A quick glossary for those not wasting their lives on obscure areas of philosophical logic. The semantic paradoxes are things like "This sentence is false" (the Liar sentence) and trickier multi-sentence equivalents that you can't get around with any sort of move about self-referentiality, like an infinite series of sentences where each one attributes falsehood to all the sentences above it in the sequence. The set-theoretic paradoxes have to do with things like the set of sets that aren't members of themselves--if it is a member of itself, it isn't, and if it isn't, it is. Zermello-Frankel is the set theory that gets around it by positing an ordering system of sets where sets can only have sets of lower order be members of them. Tarski has a parallel move in the semantic cases, where there's an infinite hierarchy of artificial languages, where sentences in each language can only refer to languages below them in the hierarchy. Both seem arbitrary--setting up a rule that prevents you from expressing certain bits of information doesn't make them go away.
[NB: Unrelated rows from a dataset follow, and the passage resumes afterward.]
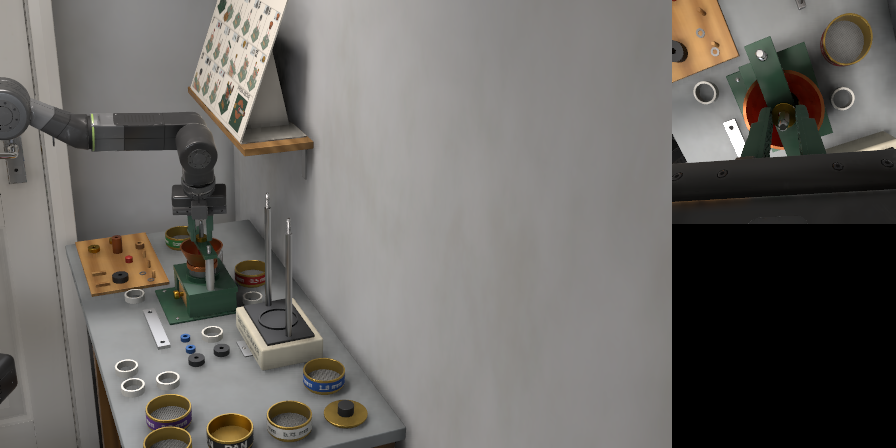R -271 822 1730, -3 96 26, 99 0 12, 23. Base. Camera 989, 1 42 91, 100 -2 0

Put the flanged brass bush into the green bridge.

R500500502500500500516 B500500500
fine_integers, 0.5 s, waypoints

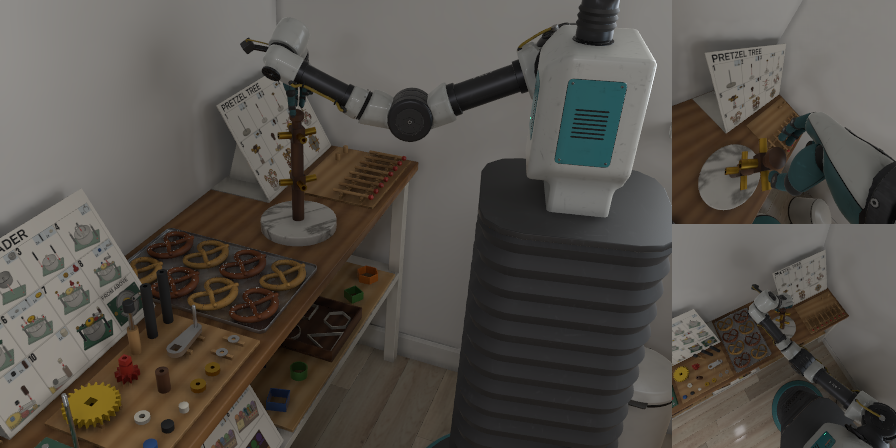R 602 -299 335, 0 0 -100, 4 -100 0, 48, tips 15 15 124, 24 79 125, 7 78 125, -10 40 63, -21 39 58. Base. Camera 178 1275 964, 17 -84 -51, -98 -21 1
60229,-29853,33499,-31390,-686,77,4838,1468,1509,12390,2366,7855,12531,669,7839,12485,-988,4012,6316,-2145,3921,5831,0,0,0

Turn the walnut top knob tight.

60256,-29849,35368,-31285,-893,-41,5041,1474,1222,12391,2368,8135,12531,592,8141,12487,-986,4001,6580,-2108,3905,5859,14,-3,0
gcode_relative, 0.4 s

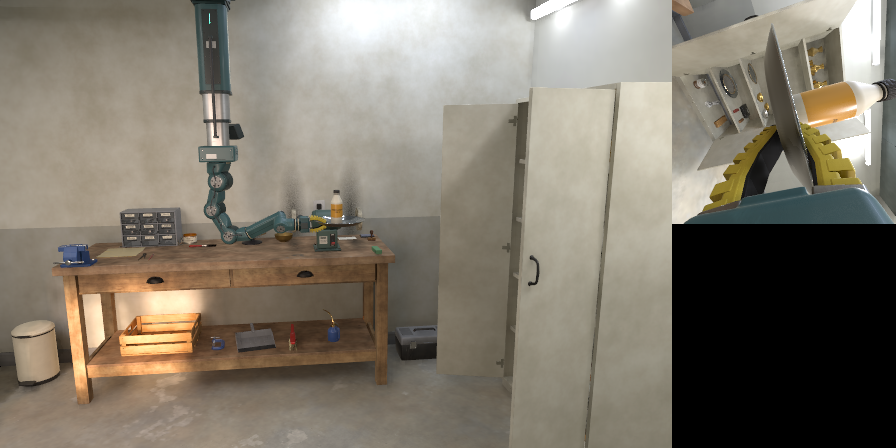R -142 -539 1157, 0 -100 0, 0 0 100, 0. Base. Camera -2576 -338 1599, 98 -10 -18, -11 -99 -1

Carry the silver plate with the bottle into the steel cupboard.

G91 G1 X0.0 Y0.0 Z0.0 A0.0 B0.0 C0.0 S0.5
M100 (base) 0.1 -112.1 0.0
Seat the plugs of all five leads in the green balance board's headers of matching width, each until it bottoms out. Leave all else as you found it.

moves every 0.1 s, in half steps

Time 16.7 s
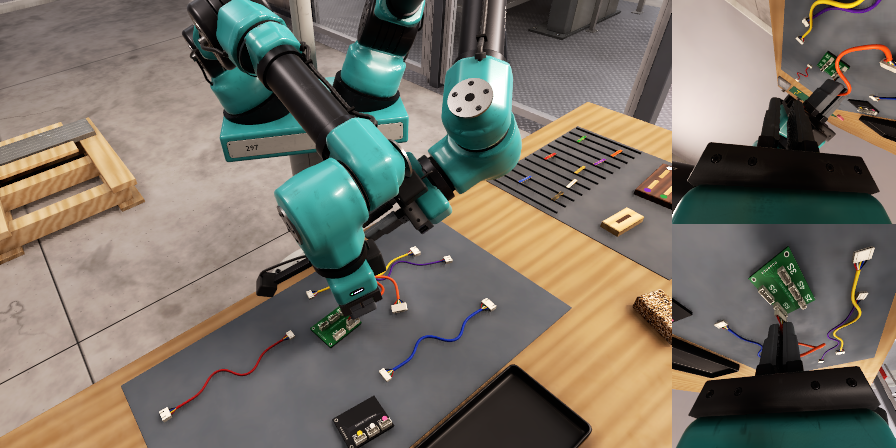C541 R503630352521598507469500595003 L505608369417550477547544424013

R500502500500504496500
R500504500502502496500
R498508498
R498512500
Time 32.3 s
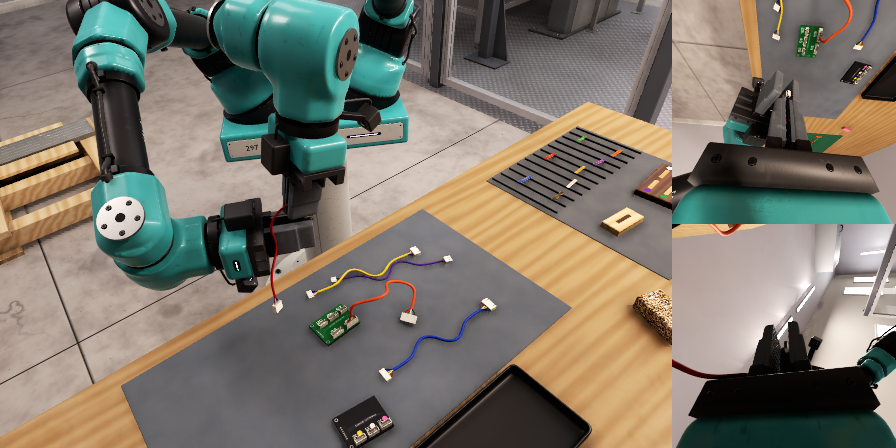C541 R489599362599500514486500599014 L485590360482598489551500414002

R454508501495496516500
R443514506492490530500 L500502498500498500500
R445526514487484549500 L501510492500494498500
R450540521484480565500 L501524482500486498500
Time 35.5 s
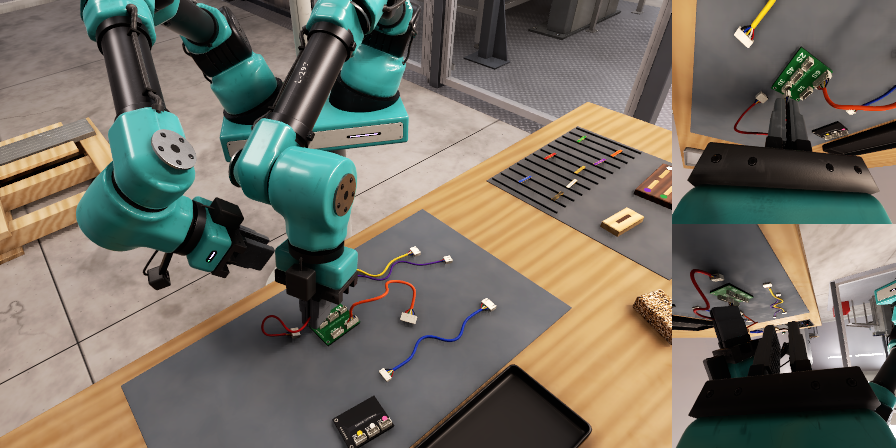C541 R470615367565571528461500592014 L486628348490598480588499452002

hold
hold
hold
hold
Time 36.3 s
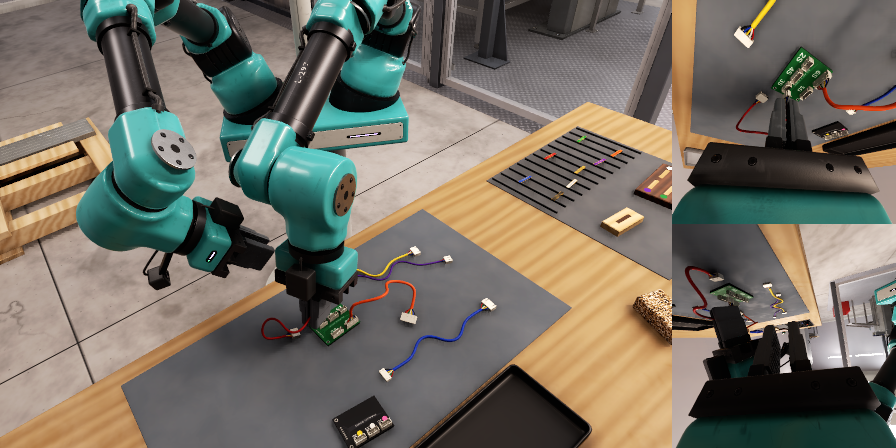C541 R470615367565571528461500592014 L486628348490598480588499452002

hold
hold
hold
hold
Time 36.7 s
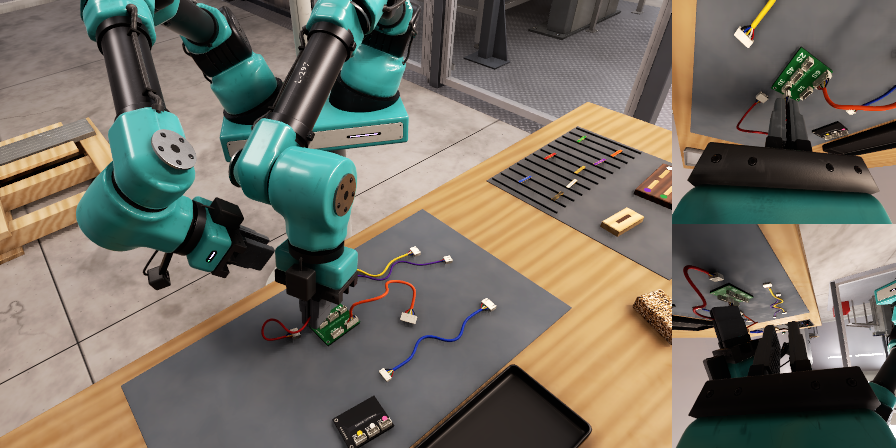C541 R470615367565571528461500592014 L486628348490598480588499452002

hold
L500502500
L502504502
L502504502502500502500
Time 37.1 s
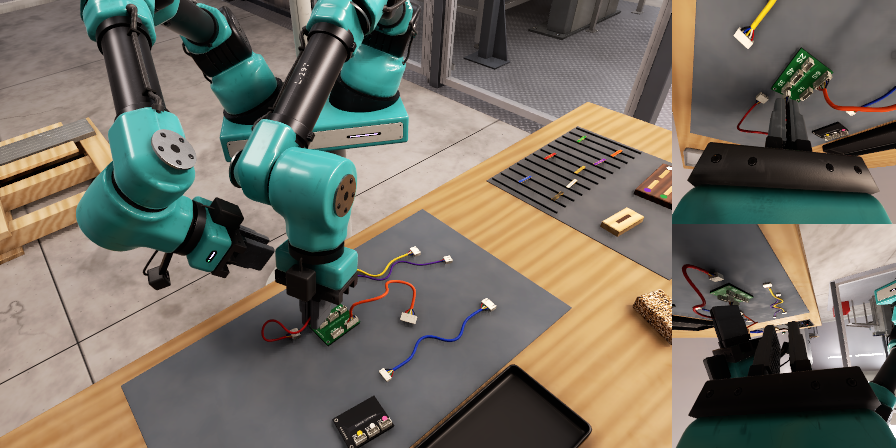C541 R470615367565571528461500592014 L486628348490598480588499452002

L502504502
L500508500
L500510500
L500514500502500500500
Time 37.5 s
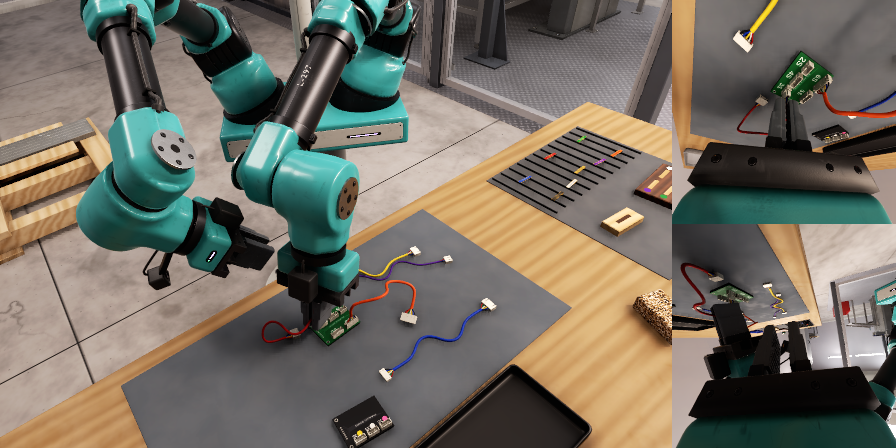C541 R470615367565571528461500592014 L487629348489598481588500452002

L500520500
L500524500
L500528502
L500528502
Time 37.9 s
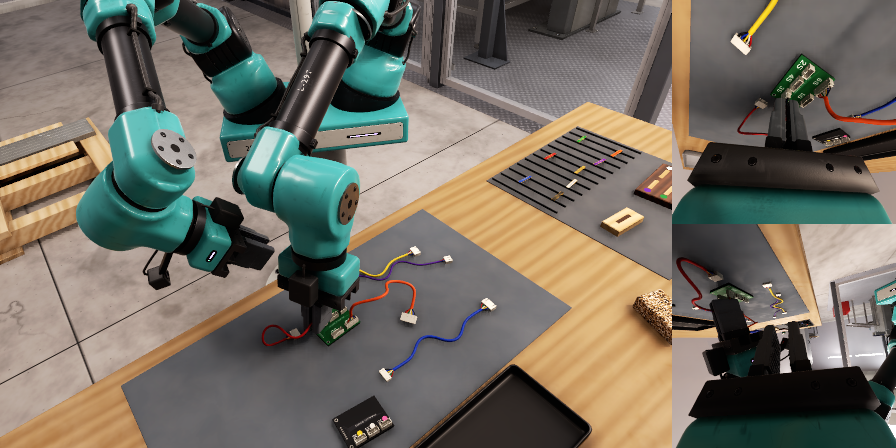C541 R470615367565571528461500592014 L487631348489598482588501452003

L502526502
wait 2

Paraconsistent logics are logical systems where statements of the form (P & Not-P) are OK, unlike classical logic, where anything without exception can be derived from them. Dialetheism is the theory that there are true contradictions, so paraconistent logic models reality better than classical logic. I'm arguing against that, in defense of classical logic, though not on formal solution or trivialization-based grounds, since I don't think any of those solutions work.

Trivialization (or "explosion") is the logical term for a situation where you can derive anything, like you get from P & Not-P both being true. The problem with using that as an argument against dialetheism is that it assumes the very point being contested, since it's based on the following proof:

1. P & Not-P (assumption for the sake of argument)
2. P (from 1 and the &-elimination rule)
3. P or Q (from 2 and the or-addition rule)
4. Not-P (from 1 and the &-elimination rule)
5. Q (from 3, 4 and disjunctive syllogism, which is the rule that says that given an either-or statement and information that one of the two thing is false, you can derive the conclusion that the other one is true)

The problem of course is that disjunctive syllogism only works if you assume that something that's false can't also be true, which is precisely the bone of contention between classical and paraconsistent logic.

Anyway, having gotten that out of the way, here's the final version of the paragraph...

General topic: philosophy of logic, with a focus on dialetheism and
the semantic and set-theoretic paradoxes

The semantic paradoxes, like the Liar and it's multi-sentence equivalents, are the best-known cases of prima facie true contradictions. The set-theoretic paradoxes seem to constitute equally good evidence for dialetheism. An artificial, purely formal solution is much more widely accepted in the set-theoretic than in the semantic case, but this sort of move seems equally arbitrary in either case. Explosion-based arguments against dialetheism are radically question-begging for familiar reasons, and at best demonstrate the existence of too many true contradictions, as opposed to none at all. In fact, this begins to look like an innate structural imbalance in the argument, since any argument either for or against true contradictions must take place either within a logical context that tolerates contradictions or within one that rules them out. A dialetheist can argue for true contradictions without begging the question by generating them within contexts in which they are supposed to be ruled out, but it is hard to see what sort of parallel move within enemy territory would be possible for those on the anti-dialetheist side. Arch-dialetheist Graham Priest also identifies candidates for the status of true contradictions in the philosophy of law (in which citizens can have real, but contradictory, legal rights and obligations) and in the metaphysics of change. Given the scope and rigor of the Priest's case and the unsatisfactory nature of many of the existing attempts to defuse the semantic and set-theoretic paradoxes which provide the best evidence for dialetheism, there should definitely be enough material here for a dissertation-length argument against true contradictions.